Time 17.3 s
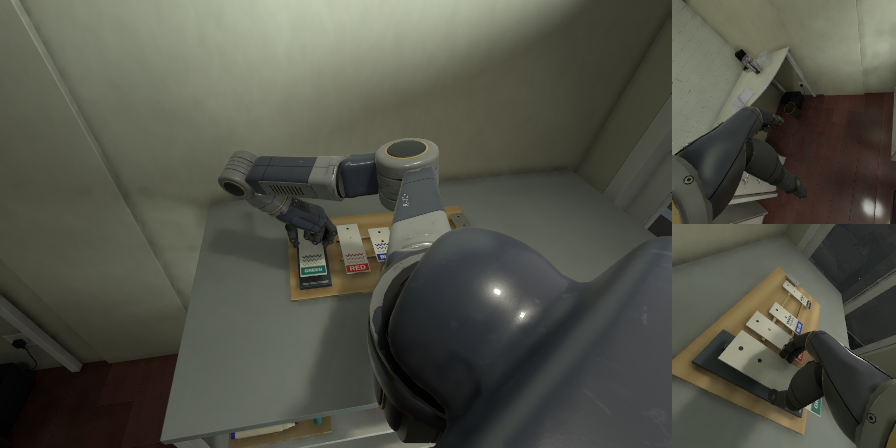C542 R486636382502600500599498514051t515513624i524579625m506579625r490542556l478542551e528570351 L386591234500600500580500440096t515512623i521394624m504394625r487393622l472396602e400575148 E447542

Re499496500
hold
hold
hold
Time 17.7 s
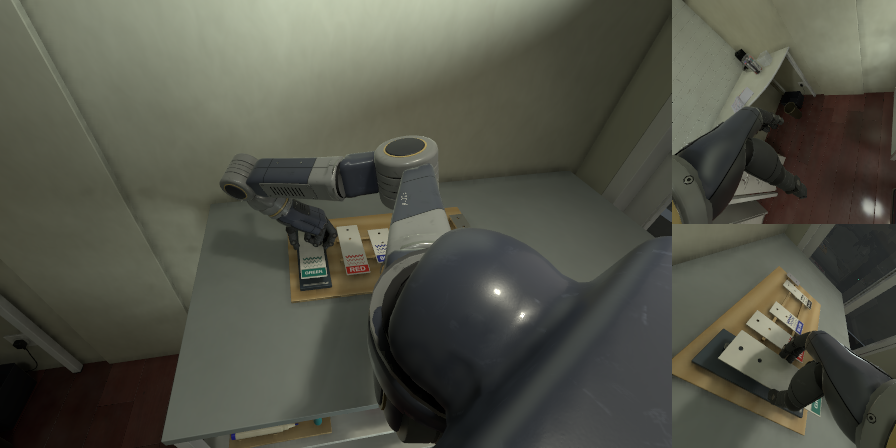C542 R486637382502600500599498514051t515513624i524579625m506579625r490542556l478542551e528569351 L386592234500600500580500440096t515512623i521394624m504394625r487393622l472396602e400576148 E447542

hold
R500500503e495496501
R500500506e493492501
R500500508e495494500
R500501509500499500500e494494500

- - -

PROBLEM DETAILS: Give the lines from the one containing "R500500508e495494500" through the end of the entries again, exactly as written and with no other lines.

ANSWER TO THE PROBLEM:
R500500508e495494500
R500501509500499500500e494494500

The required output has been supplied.